Silver fish hand catch!


8 thoughts on “Open Mic: the Blog Reset Button (I need your feedback!)

  1. I think you should condense everything into ONE single source. One place for your random thoughts, philly happening’s, long insightful and questioning posts.

    I think the one thing i would suggest is to make sure you’re writing for you. Don’t write for others, you have to create for yourself. Find that child like passion that all creative individuals have. Find that little fire, figure out what it is that fuels that fire and throw fuel on the fire. What makes you want to write. What was it that made you want to start all these endeavors? Find that.

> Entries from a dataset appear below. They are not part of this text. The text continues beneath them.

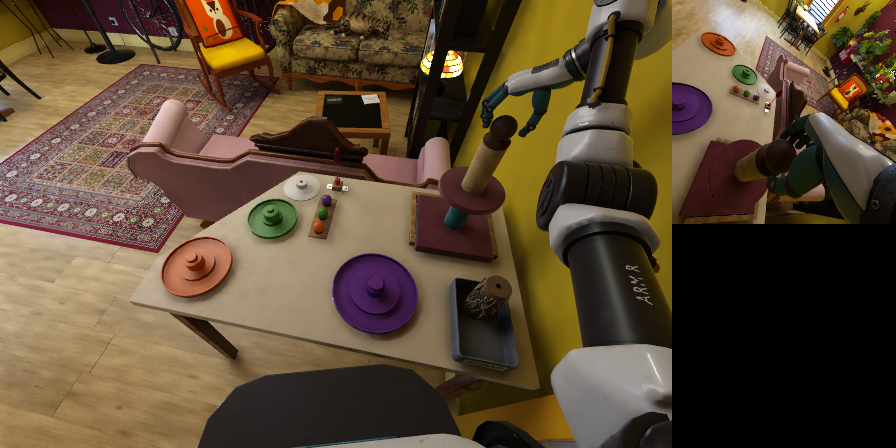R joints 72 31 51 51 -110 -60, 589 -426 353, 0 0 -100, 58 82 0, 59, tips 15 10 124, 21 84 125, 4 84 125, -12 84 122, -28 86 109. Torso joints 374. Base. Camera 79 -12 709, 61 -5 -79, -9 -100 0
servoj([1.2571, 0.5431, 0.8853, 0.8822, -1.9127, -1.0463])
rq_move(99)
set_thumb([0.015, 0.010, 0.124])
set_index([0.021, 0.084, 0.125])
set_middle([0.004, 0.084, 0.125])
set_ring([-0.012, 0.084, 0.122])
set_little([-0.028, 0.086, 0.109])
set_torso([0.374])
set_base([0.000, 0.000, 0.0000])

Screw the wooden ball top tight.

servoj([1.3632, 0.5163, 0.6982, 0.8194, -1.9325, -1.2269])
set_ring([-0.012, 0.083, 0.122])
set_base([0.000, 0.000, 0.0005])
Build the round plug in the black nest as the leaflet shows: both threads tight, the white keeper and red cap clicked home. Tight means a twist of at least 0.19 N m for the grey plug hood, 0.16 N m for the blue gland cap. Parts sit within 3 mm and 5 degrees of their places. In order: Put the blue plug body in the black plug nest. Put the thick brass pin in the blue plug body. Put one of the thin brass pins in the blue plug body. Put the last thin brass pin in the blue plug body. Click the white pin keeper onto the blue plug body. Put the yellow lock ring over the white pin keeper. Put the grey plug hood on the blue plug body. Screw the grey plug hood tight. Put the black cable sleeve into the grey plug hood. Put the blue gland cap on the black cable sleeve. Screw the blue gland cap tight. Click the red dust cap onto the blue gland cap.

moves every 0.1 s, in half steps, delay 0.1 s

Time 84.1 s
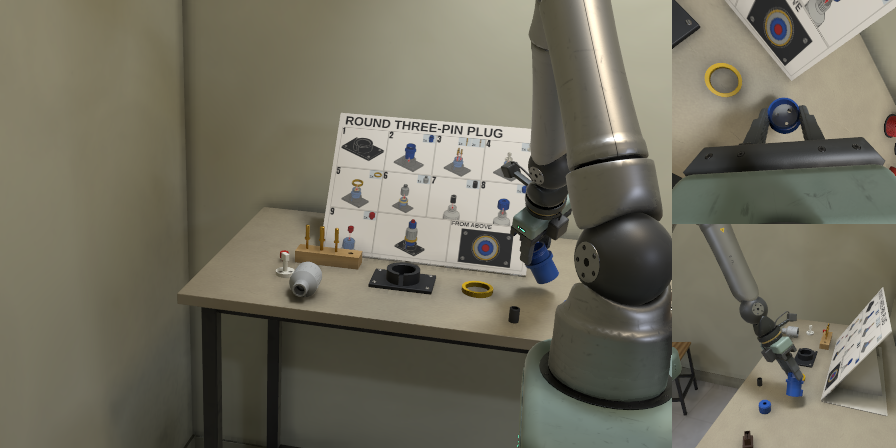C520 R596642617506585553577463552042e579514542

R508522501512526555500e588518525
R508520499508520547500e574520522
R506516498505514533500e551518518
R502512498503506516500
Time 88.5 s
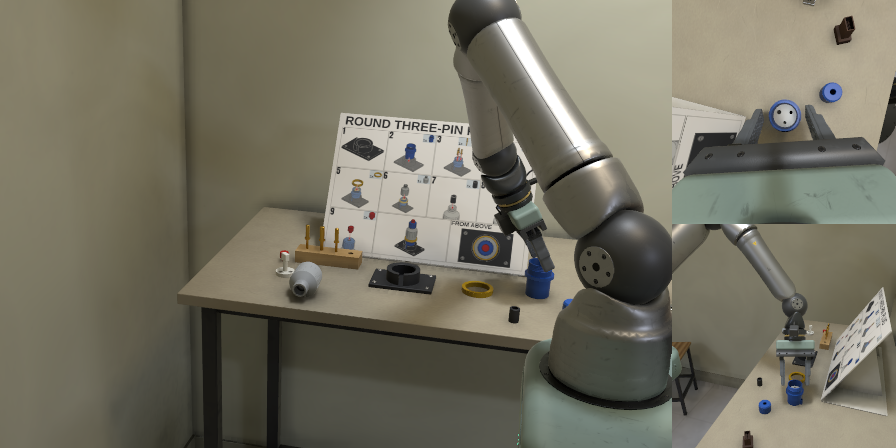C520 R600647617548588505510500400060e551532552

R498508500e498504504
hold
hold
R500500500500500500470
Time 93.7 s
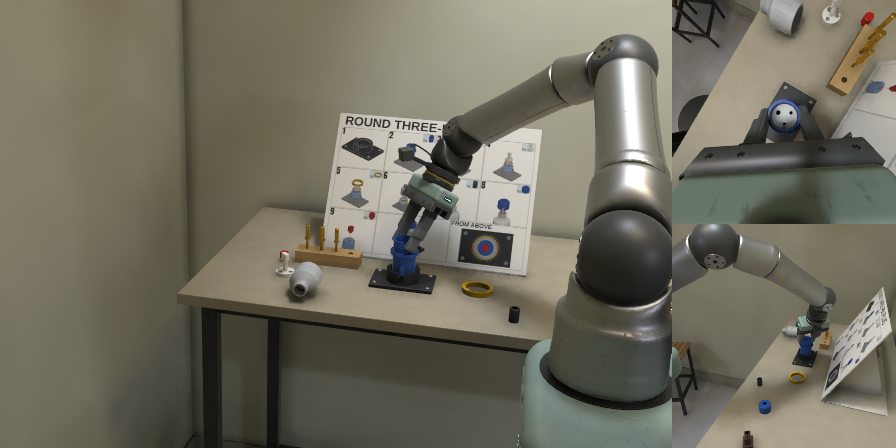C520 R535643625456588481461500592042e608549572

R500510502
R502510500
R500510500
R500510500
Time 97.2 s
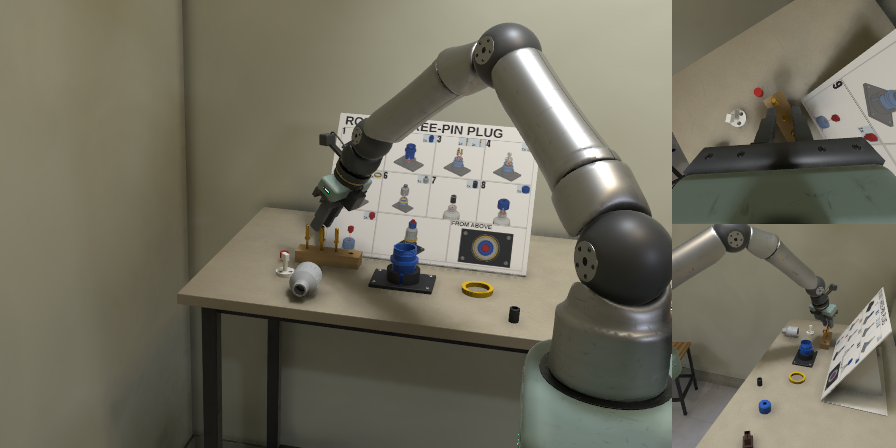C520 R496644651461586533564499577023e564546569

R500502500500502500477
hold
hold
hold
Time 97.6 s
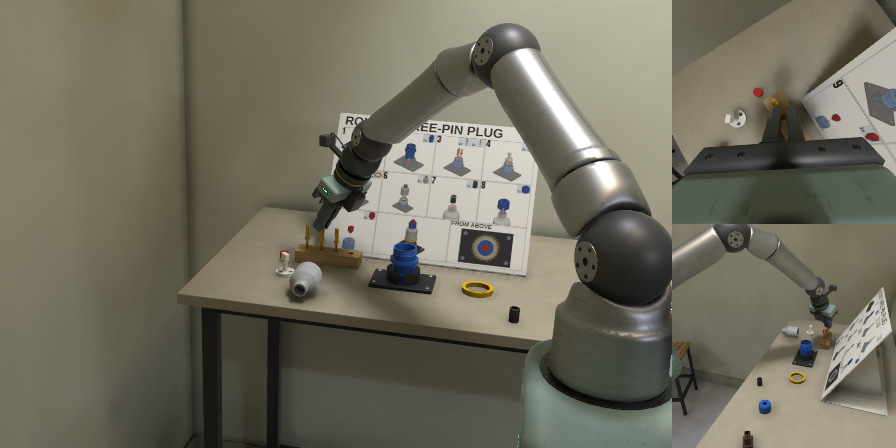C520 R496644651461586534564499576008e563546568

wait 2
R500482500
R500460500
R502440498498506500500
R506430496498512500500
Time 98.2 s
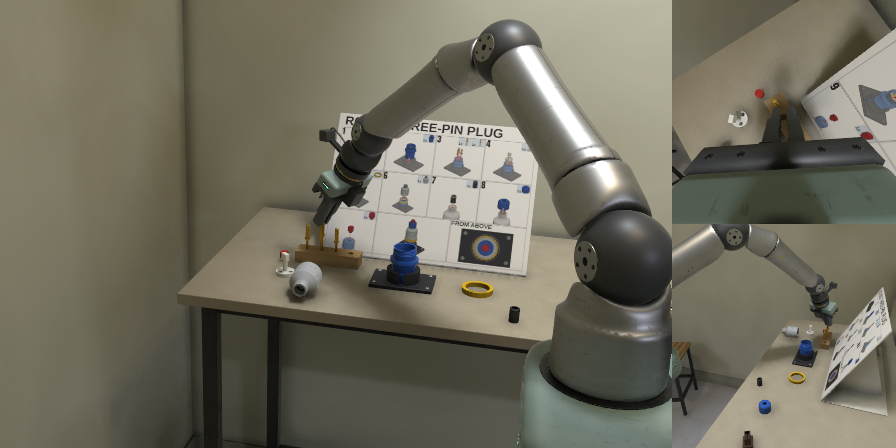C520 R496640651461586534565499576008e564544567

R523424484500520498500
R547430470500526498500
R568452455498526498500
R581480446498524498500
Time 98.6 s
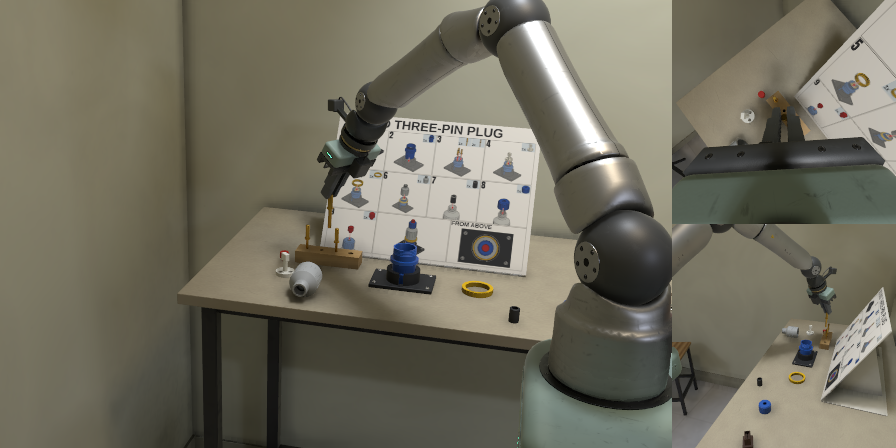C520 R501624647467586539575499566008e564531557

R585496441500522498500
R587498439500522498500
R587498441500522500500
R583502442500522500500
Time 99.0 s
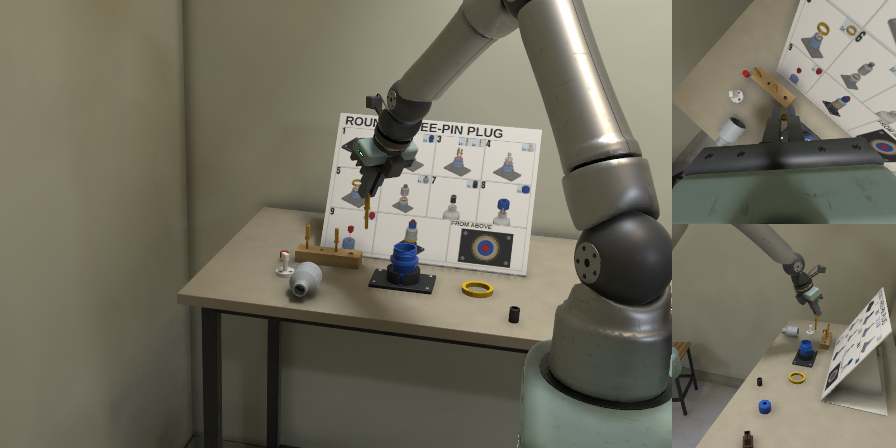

    Then, figure out a time that you can schedule, like you would work, a time to write. Don’t push it off for time with the guys, your favorite tv show, just devote that time to fuel the fire. You may not write much more than “what the f— am i wasting my time here?! I’m writing nothing” the simple acto f devoting yourself to that time to do that thing will work wonders.

    “Would you still [write] if you knew no body would ever [read] it? If no… then maybe you’re not meant to be a [writer.]” A professor asked me that, about art, and it really made me think and it changed my whole thinking about art making.


  2. Okay, Mike. What if I actually wrote the bigger articles on Reform & Revive, but did mini articles here to send people over there (like I do with my Patrol articles)?

    p.s.-thanks for your encouragement and reply. I already have five new posts completely finished and ready to go for the next couple of weeks.



  3. Paul,

    I enjoy your musings on life and faith. I find your wrestling through theology and real life implications to be enjoying. Mainly because it’s good to actually hear people wrestle through these things and not just intellectually believe them. It’s also the place where I am currently. I also really just love you as a brother and want to be able to encourage you in all things. I’m Timothy to your Paul.



  4. I will have to second Tim’s comment. I stumbled across your twitter posts some time ago and picked up on your writting from there the wrestling with life, theology, and real life implications are what have really resonated with me. I’ve become a pretty big fan of Patrol. I’m not a seasoned writter or even much of an novice, but I do think that mike is onto something. If you have other places that your writting is more “structured” why not have a place that is just fun, where you can just write.

    Either way I think you’ll figure it out. Wrestle on brother.